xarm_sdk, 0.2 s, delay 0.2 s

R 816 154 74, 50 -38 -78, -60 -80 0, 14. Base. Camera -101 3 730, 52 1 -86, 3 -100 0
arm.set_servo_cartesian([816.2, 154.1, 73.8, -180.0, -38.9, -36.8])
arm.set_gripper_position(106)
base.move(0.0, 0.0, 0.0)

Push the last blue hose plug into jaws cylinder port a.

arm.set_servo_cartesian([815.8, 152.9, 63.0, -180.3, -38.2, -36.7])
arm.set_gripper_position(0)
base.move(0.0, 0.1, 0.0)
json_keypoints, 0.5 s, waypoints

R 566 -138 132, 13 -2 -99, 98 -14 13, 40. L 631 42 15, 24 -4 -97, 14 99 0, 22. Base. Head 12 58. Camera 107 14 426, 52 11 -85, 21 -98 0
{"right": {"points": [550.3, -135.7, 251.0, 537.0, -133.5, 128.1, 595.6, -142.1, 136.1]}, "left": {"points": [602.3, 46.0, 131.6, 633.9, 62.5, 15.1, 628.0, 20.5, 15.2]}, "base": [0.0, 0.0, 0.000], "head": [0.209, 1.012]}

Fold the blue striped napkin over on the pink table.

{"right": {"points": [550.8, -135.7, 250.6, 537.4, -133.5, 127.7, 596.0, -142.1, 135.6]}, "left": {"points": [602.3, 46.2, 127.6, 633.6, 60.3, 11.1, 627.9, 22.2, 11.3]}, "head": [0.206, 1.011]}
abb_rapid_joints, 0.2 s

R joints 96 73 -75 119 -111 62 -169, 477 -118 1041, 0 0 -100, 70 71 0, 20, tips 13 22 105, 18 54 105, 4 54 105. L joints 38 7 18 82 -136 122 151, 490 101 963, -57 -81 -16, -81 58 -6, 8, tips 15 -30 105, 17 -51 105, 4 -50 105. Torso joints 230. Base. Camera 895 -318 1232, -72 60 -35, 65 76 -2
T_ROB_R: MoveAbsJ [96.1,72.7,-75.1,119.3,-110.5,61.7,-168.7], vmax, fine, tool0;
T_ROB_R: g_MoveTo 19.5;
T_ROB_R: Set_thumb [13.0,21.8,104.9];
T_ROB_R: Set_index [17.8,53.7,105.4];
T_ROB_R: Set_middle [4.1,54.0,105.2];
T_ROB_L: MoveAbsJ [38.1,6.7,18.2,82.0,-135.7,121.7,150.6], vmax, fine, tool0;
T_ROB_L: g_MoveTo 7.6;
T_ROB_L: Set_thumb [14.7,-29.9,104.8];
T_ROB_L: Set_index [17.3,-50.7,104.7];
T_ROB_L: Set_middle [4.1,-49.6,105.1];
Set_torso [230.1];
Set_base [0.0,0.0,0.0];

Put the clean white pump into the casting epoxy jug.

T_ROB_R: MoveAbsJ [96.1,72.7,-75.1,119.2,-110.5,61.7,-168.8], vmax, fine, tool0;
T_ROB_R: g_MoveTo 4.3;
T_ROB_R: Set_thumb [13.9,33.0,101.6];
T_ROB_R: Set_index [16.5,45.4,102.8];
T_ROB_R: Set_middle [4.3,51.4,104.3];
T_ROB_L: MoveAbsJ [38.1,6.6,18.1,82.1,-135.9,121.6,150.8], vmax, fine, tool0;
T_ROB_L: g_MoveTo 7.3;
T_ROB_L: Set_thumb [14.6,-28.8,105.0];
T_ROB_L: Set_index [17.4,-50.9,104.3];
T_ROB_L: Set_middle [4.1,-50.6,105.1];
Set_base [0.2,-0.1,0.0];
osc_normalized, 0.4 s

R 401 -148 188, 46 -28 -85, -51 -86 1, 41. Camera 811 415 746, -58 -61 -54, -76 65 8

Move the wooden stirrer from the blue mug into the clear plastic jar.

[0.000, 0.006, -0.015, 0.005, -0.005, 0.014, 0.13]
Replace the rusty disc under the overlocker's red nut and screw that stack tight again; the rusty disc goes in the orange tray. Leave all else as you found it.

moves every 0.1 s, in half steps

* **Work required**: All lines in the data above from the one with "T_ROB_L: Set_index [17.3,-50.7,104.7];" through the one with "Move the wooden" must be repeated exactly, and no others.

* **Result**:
T_ROB_L: Set_index [17.3,-50.7,104.7];
T_ROB_L: Set_middle [4.1,-49.6,105.1];
Set_torso [230.1];
Set_base [0.0,0.0,0.0];

Put the clean white pump into the casting epoxy jug.

T_ROB_R: MoveAbsJ [96.1,72.7,-75.1,119.2,-110.5,61.7,-168.8], vmax, fine, tool0;
T_ROB_R: g_MoveTo 4.3;
T_ROB_R: Set_thumb [13.9,33.0,101.6];
T_ROB_R: Set_index [16.5,45.4,102.8];
T_ROB_R: Set_middle [4.3,51.4,104.3];
T_ROB_L: MoveAbsJ [38.1,6.6,18.1,82.1,-135.9,121.6,150.8], vmax, fine, tool0;
T_ROB_L: g_MoveTo 7.3;
T_ROB_L: Set_thumb [14.6,-28.8,105.0];
T_ROB_L: Set_index [17.4,-50.9,104.3];
T_ROB_L: Set_middle [4.1,-50.6,105.1];
Set_base [0.2,-0.1,0.0];
osc_normalized, 0.4 s

R 401 -148 188, 46 -28 -85, -51 -86 1, 41. Camera 811 415 746, -58 -61 -54, -76 65 8

Move the wooden stirrer from the blue mug into the clear plastic jar.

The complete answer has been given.